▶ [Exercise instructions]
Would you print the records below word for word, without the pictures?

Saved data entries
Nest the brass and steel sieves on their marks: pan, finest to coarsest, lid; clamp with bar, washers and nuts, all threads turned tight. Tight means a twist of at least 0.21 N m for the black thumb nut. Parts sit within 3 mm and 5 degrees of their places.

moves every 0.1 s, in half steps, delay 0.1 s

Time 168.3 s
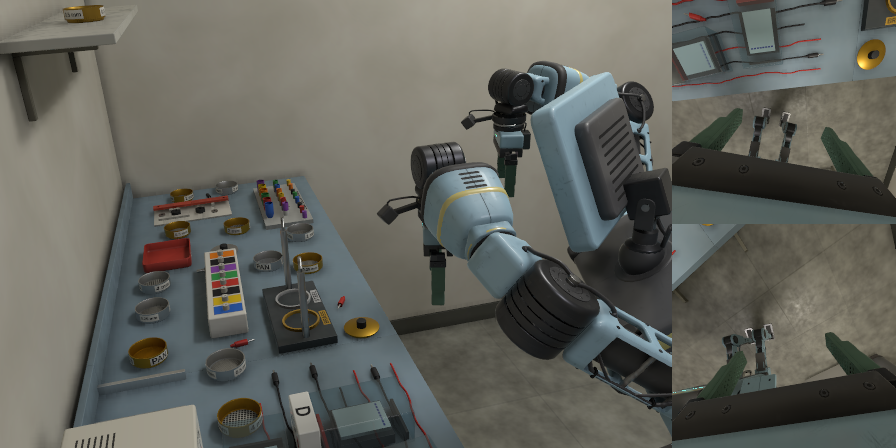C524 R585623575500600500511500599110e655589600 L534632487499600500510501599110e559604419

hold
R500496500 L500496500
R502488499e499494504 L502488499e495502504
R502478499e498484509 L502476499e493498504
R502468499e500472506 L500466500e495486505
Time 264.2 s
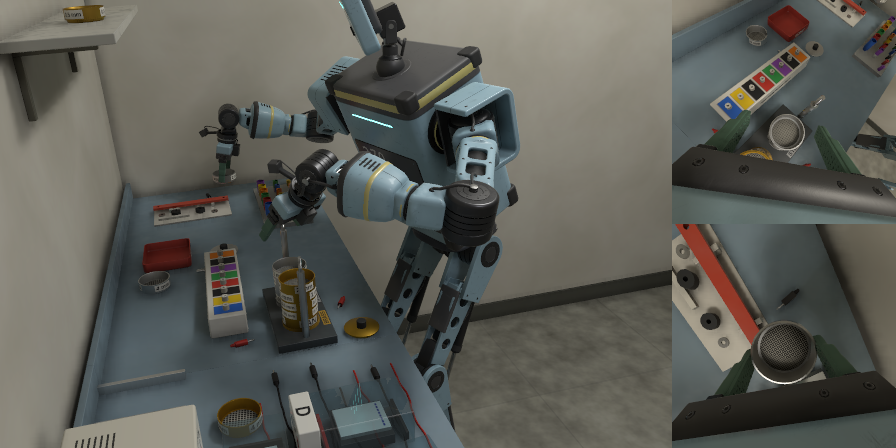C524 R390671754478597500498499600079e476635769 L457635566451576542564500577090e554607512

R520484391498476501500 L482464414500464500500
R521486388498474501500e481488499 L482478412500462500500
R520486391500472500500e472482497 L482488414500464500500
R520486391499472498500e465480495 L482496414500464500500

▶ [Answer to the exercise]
Nest the brass and steel sieves on their marks: pan, finest to coarsest, lid; clamp with bar, washers and nuts, all threads turned tight. Tight means a twist of at least 0.21 N m for the black thumb nut. Parts sit within 3 mm and 5 degrees of their places.

moves every 0.1 s, in half steps, delay 0.1 s

Time 168.3 s
C524 R585623575500600500511500599110e655589600 L534632487499600500510501599110e559604419

hold
R500496500 L500496500
R502488499e499494504 L502488499e495502504
R502478499e498484509 L502476499e493498504
R502468499e500472506 L500466500e495486505
Time 264.2 s
C524 R390671754478597500498499600079e476635769 L457635566451576542564500577090e554607512

R520484391498476501500 L482464414500464500500
R521486388498474501500e481488499 L482478412500462500500
R520486391500472500500e472482497 L482488414500464500500
R520486391499472498500e465480495 L482496414500464500500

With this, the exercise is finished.